Pedro Sánchez won without an absolute majority in Spain

Pedro Sánchez

MADRID.- The president and Spanish socialist leader Pedro Sanchez won without absolute majority the legislative elections of this Sunday, and the extreme right of Vox soared and is the third force in a Parliament that predicts a persistent political blockade.

With almost 64% of the votes counted, the Spanish Socialist Workers Party (PSOE) of Sanchez is the winner, with 124 seats of the 350 of the lower house, one more than the total harvested in the legislative April 28, when It was also imposed without an absolute majority.

The most spectacular rise was carried out by Vox, which capitalized on the crisis with separatism in Catalonia and added 52 seats, more than double the 24 obtained in April.

The conservative Popular Party (PP) also rose strongly, from 66 to 83, while Ciudadanos, the liberal center-right formation, was pulverized after falling from 57 deputies to only 10.

The radical left of Podemos yielded, remaining in 35 deputies, and its split More Country enters the chamber with 3 deputies.

In any case there is no absolute majority either for the right-wing block (PP, Vox and Citizens) or for the left-wing (PSOE, Podemos and Más País), which globally outperform conservatives.

The panorama threatens to prolong the chronic blockade that has been gripping Spanish policy since 2015, when the emergence of Podemos and Citizens ended the traditional PSOE / PP bipartisanship.

Since then there have been four legislative elections, weak governments and little legislation in the parliament of a country that now faces serious signs of economic slowdown.

This Sunday was a consecutive electoral repetition of the failure of PSOE and Podemos to agree, last summer, a coalition government that would have been the first in these four decades of democracy in Spain.

– Mucha Cataluña –

“I voted to the right, because the most important things are the unity of Spain and (guarantee) pensions,” Rafael García, 84, told the AFP in the Madrid neighborhood of Hortaleza, where many windows were adorned with flags Spanish.

One of the dominant campaign was Catalonia, where the pulse of separatism against the State is still alive.

The temperature skyrocketed with the conviction in October of nine independentist leaders to prison terms of between 9 and 13 years in prison, for their role in the failed 2017 secession attempt.

The sentence gave way to a week of riots in Catalonia, which filled televisions with images of burning barricades and police charges, leaving a balance of some 600 wounded.

“I decided not to vote, again, what a nightmare!
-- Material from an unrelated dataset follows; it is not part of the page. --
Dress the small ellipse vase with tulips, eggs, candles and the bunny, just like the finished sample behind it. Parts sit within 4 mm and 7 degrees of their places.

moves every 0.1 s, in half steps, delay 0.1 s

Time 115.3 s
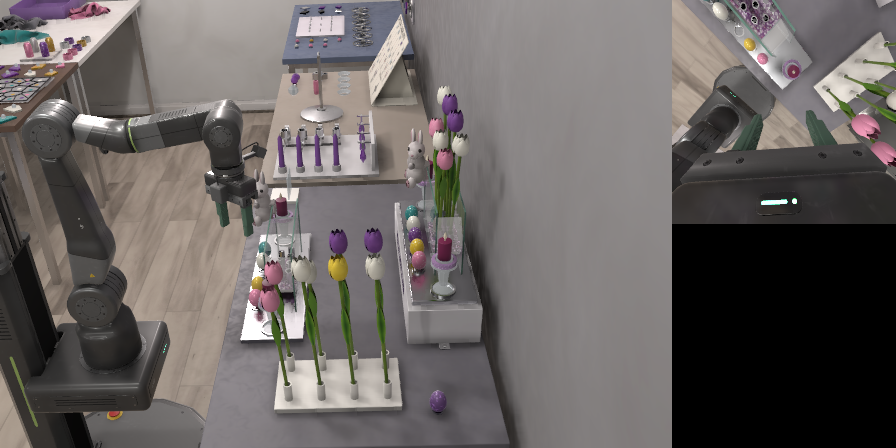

But then I would have been upset if he won the right with the extreme right,” said Mari Carmen López, 25, after giving his vote in the Barcelona neighborhood of Sant Andreu to Podemos .

The main beneficiary of the Catalan crisis was Vox, a party that entered Parliament last April and whose leader, Santiago Abascal, advocates “drastic solutions”: suspend Catalan autonomy, outlaw sovereign parties, and arrest the president of the region, Quim Torra.

The separatist parties also came out reinforced, since the three lists that were presented added 24 deputies of 48 at stake, two more than in April.

Sánchez did not stop accusing PP and Citizens of having a speech “colonized” by Vox, thanks to which the regions of Andalusia and Madrid govern, and the mayor of the Spanish capital.

– A slowed economy –

During the campaign, Sanchez fulfilled one of his promises made shortly after coming to power in June 2018: exhume the remains of the dictator Francisco Franco from the mausoleum where he rested since his death in 1975.

Little was said about the economy, despite recent indicators that point to a slowdown in the fourth power of the euro.

For example, the European Commission cut this week four tenths of growth forecasts for 2019 and 2020, to 1.9% and 1.5%.

The growth of Spanish GDP will nonetheless remain above the Eurozone average.

Although the analyst Holger Schmieding, of the German bank Berenberg, warns that this advantage “is on the way to being reduced in the coming quarters, unless a new government finally manages to deactivate the Catalan problem and resume the reforms favorable to growth”, something ” unlikely “for now.